Sep 11–Oct 18, 2020
Errata
Ariella Aïsha Azoulay, New Red Order and others, organized by Anselm Franke
Exhibition
Sep 11–Oct 18, 2020
Current forms of action against structural violence reveal massive fault lines in how modern and imperial histories are being remembered and mobilized. While statues celebrating slaveholders are torn down in one place, other places witness the uncanny reconstruction of imperial symbols and the corresponding political imaginary.
This inevitable shift in perspective on the modern era—starting from the European Renaissance and early colonial capitalism—is the common ground of the projects presented in the exhibition Errata.
Errata is a title borrowed from a larger project by the theorist and filmmaker Ariella Aïsha Azoulay. Her work focuses on the violence of imperial boundary making and suggests a hitherto underrecognized relationship between documented cultural artifacts and undocumented migrants. The part of the work presented at HKW is an archive of what she calls “Imperial Publications,” which refers to the entanglement of museum collections with extractive violence. Azoulay describes her work as an intervention into the imperial grammar of photographic archives and as a series of “rehearsals” in non-imperial modes of literacy, addressing the politics of restitution and repair.
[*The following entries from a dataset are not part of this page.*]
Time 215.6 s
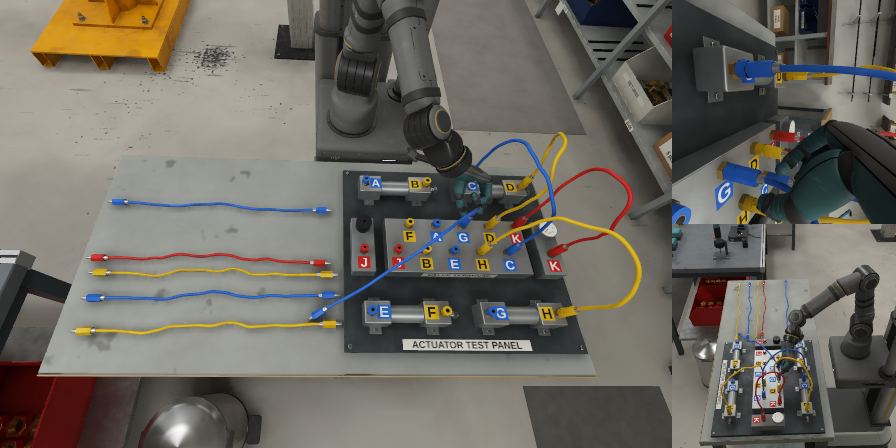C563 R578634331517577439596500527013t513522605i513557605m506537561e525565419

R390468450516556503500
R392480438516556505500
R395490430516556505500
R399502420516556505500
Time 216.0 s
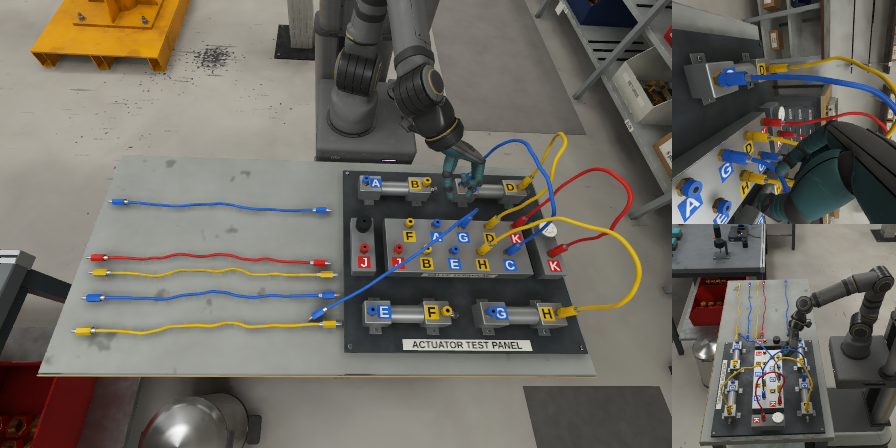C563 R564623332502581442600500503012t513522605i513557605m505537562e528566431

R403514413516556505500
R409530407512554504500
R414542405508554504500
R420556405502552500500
The video Never Settle, by New Red Order (NRO) presents itself as a recruitment campaign for a public secret society, which simultaneously satirizes and sincerely engages with solidarity and the desire for Indigenous epistemologies. NRO’s video, Culture Capture: Crimes Against Reality, morphs monuments into metastasizing flesh via ritualized photogrammetric capture and virtual manipulation, clearing space for Indigenous futures.